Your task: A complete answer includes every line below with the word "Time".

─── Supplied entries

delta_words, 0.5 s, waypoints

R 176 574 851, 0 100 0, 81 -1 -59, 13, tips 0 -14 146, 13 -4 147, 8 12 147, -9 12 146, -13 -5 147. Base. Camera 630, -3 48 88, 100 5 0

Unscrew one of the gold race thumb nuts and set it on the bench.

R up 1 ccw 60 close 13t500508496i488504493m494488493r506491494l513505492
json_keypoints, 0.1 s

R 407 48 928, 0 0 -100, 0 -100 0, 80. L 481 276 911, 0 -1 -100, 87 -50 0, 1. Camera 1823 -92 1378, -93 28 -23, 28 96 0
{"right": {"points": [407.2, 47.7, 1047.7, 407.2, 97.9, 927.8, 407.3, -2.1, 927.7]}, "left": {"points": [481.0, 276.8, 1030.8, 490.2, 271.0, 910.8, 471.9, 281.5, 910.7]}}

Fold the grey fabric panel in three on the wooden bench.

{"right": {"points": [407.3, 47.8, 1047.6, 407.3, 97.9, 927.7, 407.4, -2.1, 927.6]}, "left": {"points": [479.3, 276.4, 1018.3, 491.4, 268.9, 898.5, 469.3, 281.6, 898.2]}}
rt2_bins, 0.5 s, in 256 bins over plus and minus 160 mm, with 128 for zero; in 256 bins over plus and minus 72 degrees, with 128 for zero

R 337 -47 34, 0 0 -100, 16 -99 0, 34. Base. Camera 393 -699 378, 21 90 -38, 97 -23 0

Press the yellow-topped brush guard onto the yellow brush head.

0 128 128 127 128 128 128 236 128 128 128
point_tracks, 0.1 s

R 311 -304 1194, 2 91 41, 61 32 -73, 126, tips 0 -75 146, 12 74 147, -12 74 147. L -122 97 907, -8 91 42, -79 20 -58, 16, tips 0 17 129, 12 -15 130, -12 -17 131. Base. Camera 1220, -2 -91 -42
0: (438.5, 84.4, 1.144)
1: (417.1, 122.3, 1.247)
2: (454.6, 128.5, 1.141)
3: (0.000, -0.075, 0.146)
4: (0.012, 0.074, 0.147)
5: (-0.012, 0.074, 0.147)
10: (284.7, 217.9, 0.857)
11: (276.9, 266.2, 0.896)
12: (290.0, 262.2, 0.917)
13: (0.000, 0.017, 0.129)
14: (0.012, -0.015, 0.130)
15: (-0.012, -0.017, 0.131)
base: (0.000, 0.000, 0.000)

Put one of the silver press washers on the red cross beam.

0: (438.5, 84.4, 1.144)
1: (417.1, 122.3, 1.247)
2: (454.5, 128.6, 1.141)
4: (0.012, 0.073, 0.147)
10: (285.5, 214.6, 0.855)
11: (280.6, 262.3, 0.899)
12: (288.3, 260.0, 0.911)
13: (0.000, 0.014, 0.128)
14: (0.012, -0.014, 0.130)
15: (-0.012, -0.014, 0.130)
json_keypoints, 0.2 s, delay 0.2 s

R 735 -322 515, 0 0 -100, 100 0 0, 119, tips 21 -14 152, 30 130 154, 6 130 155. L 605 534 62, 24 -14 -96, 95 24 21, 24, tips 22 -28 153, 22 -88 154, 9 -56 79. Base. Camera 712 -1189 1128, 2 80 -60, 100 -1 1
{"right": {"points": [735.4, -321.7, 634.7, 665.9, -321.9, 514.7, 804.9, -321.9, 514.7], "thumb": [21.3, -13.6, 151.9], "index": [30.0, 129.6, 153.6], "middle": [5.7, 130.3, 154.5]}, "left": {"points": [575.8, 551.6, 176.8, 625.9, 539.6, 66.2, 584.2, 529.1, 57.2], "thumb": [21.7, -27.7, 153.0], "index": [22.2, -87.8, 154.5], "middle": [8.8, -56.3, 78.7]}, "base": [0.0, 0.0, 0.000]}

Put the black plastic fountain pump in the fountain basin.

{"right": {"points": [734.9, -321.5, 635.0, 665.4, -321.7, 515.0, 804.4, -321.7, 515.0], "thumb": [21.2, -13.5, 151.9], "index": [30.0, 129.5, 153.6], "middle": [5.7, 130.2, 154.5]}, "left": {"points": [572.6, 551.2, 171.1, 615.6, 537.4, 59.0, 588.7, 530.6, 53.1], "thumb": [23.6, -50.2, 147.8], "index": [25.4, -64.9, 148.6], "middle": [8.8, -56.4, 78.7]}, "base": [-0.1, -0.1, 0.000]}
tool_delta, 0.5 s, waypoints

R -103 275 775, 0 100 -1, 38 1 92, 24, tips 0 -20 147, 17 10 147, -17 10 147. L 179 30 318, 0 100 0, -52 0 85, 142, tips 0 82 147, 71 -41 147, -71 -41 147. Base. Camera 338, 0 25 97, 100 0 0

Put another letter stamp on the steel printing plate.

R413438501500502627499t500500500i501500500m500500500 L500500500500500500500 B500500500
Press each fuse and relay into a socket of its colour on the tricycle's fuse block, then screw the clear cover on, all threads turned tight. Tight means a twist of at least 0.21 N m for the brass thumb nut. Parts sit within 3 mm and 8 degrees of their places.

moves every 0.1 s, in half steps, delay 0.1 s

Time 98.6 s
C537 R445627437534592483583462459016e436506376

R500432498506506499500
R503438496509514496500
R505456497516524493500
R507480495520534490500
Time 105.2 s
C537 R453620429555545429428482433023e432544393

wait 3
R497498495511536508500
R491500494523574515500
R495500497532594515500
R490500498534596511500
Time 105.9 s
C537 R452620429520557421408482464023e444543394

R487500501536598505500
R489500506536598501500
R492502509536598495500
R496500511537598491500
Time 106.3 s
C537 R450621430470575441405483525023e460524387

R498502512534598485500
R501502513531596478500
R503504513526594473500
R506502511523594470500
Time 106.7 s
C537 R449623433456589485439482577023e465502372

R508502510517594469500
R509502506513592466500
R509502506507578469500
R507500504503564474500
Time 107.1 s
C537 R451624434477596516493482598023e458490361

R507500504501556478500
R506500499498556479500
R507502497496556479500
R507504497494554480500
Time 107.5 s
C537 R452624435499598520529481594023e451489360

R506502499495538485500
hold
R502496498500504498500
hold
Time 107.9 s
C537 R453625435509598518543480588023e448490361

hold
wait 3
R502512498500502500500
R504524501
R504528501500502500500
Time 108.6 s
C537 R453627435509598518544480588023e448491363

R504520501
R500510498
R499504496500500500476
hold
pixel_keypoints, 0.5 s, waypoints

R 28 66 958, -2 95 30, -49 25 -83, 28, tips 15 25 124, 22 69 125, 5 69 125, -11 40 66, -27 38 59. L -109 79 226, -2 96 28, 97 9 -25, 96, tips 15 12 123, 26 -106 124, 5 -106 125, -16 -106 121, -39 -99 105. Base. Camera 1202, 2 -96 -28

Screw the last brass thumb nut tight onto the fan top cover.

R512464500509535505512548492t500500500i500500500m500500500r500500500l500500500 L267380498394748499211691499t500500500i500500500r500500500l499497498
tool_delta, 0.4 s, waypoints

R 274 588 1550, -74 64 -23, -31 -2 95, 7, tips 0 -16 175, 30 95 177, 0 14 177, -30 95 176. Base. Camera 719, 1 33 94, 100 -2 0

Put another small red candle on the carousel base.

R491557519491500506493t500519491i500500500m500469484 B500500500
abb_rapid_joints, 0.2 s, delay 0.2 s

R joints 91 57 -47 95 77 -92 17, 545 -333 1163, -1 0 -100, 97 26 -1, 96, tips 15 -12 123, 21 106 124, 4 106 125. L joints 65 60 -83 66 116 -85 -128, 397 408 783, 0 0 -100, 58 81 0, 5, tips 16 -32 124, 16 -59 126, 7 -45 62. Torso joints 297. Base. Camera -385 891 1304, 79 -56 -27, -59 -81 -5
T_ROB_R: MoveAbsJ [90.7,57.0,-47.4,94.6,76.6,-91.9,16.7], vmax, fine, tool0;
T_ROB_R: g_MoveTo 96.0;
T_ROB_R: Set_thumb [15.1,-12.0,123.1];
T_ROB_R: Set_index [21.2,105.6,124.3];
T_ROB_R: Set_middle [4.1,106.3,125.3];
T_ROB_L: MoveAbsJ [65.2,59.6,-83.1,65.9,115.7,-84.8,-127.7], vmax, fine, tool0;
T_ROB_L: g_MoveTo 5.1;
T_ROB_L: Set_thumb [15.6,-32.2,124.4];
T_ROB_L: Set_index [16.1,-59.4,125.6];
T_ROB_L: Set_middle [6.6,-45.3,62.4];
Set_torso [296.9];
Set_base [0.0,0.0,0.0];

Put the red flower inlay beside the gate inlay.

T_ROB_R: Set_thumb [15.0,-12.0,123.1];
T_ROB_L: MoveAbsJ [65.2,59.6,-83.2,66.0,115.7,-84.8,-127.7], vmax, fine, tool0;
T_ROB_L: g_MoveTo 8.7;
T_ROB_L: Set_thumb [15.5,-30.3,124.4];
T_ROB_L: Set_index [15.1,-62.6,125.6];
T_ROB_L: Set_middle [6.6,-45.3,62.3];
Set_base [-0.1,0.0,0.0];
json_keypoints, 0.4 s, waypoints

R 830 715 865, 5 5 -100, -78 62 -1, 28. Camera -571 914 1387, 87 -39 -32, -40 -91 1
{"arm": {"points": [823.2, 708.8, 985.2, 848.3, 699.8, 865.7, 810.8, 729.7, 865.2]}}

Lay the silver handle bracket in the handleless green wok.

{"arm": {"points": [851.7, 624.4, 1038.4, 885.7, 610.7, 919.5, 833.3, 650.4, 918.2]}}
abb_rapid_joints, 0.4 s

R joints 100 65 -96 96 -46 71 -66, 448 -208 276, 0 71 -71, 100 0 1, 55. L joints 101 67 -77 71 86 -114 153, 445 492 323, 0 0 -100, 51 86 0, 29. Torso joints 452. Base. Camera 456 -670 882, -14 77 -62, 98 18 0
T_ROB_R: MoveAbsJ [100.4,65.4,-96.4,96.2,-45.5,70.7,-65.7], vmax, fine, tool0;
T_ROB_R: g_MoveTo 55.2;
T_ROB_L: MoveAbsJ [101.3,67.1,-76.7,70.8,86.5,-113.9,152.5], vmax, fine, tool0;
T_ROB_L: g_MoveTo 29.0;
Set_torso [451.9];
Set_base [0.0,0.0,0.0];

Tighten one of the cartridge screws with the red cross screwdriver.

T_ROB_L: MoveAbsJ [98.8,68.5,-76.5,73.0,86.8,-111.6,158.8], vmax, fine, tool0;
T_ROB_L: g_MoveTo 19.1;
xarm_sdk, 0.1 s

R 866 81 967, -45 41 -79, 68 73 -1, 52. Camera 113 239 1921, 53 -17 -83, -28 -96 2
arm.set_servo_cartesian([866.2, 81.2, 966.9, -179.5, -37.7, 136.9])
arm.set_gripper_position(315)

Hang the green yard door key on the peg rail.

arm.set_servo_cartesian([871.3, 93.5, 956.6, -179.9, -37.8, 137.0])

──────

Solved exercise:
Time 98.6 s
Time 105.2 s
Time 105.9 s
Time 106.3 s
Time 106.7 s
Time 107.1 s
Time 107.5 s
Time 107.9 s
Time 108.6 s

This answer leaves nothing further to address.